Thursday 22nd November 2018 marks the awareness day for genetic syndrome 22q11. The effects of 22q11 are wide ranging, including congenital heart disease, defects of the palate and a range of learning difficulties which lead to the disease being misdiagnosed. This results in patients receiving the wrong kind of care and support which may impact on their quality of life, mental health and employment opportunities.
It is estimated that a staggering 98% of cases in the UK are undiagnosed. Delays in diagnosis not only has an adverse affect on the child and their family, it is also a hidden cost for the NHS, social services and welfare state.
Mr Duguid has been working with the Charity Max Appeal through the APPG on 22q11 to promote awareness for the campaign and call for earlier screening for the rare disease.
David said:
“I have been calling for the screening of this condition to be offered to all parents so there is a better chance of catching it earlier and implementing appropriate treatment.

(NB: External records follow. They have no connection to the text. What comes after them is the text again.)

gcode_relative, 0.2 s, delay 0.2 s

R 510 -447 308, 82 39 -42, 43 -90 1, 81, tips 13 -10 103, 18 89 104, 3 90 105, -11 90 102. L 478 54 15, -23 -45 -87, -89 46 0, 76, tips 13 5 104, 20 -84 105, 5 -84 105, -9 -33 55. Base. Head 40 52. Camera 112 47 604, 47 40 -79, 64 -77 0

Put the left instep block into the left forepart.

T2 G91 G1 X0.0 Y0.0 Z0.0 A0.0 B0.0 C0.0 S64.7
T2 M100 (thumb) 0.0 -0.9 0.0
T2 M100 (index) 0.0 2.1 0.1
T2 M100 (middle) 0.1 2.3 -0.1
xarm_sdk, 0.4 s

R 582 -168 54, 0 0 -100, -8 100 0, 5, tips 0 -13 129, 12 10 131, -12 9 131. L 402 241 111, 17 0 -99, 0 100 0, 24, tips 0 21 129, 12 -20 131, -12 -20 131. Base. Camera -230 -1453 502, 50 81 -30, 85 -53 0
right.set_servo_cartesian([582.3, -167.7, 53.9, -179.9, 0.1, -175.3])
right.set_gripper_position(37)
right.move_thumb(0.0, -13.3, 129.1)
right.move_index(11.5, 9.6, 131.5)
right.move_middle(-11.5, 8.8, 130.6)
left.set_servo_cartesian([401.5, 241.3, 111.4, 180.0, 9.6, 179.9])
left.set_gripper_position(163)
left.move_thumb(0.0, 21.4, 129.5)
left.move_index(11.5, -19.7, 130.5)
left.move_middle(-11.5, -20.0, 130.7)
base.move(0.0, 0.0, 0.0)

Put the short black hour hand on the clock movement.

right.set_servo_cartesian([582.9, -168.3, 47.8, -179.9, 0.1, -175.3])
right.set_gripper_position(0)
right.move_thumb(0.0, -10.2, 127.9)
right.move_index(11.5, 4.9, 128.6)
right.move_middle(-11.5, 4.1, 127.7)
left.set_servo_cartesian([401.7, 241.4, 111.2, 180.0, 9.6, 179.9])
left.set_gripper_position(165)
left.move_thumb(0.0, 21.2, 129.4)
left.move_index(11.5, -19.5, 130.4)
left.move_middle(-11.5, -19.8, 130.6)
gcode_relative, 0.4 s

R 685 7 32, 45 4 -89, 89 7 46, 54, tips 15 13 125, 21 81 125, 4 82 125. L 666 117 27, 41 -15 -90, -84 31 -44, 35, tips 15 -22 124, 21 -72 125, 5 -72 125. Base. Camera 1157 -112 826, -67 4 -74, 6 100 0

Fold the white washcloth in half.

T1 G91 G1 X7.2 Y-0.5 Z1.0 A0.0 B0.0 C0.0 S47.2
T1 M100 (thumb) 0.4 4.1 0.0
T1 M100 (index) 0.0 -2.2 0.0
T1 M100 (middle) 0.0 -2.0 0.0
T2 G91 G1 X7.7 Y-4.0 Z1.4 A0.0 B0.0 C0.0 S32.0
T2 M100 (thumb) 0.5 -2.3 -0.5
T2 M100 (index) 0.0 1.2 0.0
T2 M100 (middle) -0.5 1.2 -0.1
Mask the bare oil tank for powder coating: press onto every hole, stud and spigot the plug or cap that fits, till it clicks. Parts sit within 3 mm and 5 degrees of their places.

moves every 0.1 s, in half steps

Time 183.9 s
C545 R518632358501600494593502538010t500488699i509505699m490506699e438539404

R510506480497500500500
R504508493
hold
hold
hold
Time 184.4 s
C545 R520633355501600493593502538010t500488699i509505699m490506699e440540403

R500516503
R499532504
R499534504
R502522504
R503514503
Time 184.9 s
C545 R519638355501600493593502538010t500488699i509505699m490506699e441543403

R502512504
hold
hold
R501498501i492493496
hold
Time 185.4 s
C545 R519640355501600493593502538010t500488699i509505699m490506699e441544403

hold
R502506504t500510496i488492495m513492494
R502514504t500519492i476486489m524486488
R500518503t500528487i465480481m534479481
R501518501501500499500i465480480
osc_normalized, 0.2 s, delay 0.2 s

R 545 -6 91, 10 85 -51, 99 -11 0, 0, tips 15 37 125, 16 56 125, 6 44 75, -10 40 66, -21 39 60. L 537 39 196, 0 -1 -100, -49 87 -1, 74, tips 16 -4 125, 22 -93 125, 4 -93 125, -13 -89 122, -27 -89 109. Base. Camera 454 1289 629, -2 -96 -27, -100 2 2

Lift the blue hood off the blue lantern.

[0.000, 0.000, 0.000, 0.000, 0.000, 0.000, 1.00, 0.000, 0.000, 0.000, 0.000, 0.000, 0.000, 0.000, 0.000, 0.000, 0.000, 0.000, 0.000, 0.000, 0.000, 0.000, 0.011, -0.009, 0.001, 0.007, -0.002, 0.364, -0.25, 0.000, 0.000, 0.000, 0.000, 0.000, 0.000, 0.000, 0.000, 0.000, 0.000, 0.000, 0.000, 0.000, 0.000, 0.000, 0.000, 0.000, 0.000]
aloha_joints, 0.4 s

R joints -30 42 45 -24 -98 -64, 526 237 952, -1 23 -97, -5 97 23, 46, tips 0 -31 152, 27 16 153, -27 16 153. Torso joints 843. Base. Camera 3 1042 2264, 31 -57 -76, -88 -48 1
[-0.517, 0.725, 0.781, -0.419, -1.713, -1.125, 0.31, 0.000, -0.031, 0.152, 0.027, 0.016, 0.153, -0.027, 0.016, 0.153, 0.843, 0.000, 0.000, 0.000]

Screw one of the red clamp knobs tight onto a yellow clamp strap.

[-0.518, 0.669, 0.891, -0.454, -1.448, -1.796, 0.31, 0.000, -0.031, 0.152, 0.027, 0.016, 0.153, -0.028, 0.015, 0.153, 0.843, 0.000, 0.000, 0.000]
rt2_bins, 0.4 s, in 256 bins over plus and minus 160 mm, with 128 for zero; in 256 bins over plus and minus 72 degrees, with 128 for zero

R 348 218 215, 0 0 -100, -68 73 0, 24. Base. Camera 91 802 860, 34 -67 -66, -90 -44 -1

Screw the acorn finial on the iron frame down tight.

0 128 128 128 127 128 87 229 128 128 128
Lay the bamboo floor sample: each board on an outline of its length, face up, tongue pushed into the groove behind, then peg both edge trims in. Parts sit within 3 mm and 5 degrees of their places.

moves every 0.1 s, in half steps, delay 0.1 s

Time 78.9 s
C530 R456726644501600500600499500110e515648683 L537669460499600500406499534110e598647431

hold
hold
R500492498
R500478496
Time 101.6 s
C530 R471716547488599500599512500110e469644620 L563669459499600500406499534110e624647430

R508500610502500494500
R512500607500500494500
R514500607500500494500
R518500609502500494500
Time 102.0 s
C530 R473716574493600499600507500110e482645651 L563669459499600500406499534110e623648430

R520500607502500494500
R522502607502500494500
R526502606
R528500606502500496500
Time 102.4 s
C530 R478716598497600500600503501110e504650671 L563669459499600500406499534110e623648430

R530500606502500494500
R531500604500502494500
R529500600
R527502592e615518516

“22q11 screening can be incorporated into tests that already exist, such as heel prick tests that are given to new born babies. This ensures the right diagnosis and the right kind of care can be given.”
Adding, Julie Wootton, Founder of Max Appeal, in memory of her son Max said:
“22q11 affects thousands of children every year but is massively misdiagnosed. Too many children are being failed and we see parents becoming ‘experts’.
“Early diagnosis is pivotal to how children adapt to adulthood and achieve good outcomes.
“We are currently working with David Duguid MP, Chair of the APPG on 22q11, to seek the introduction of routine screening for 22q11.”